CARVALHO, Alessandra Aparecida de. A constituição da educação básica no Brasil: os modos de conceber e praticar a cultura escolar no século XX. Cadernos de História da Educação, v. 11, n. 2, jul./dez. 2012.

Centro de Referência da Educação Pública da Cidade do Rio de Janeiro. Guia das Escolas Tombadas da Prefeitura. Rio de Janeiro: E/CREP, 2008, 2ª edição.

NETO, Alexandre Shigunov; MACIEL, Lizete Shizue Bomura. A educação brasileira no período pombalino: uma análise histórica das reformas pombalinas do ensino. Educação e Pesquisa, São Paulo, v. 32, n. 3, p. 465-476, set./dez. 2006.

______ O ensino jesuítico no período colonial brasileiro: algumas discussões. Educar, Curitiba, n. 31, p. 169-189. Editora UFPR.

SCHUELER, Alessandra Frota Martinez de. Crianças e escolas na passagem do Império para a República. Revista Brasileira de História, São Paulo, v. 19, n. 37, set. 1999.

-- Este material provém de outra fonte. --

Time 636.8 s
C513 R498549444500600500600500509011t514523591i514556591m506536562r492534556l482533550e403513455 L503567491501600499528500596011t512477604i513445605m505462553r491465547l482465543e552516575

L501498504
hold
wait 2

______ Entre escolas domésticas e palácios: culturas escolares e processos de institucionalização da instrução primária na cidade do Rio de Janeiro (1870-1890). Revista Educação em Questão, v. 23, n. 9, p. 160-184, maio/ago. 2005.

______ “Escolas de verdade” para a República do Brazil: os grupos escolares na capital federal. XIII Encontro de História Anpuh-Rio.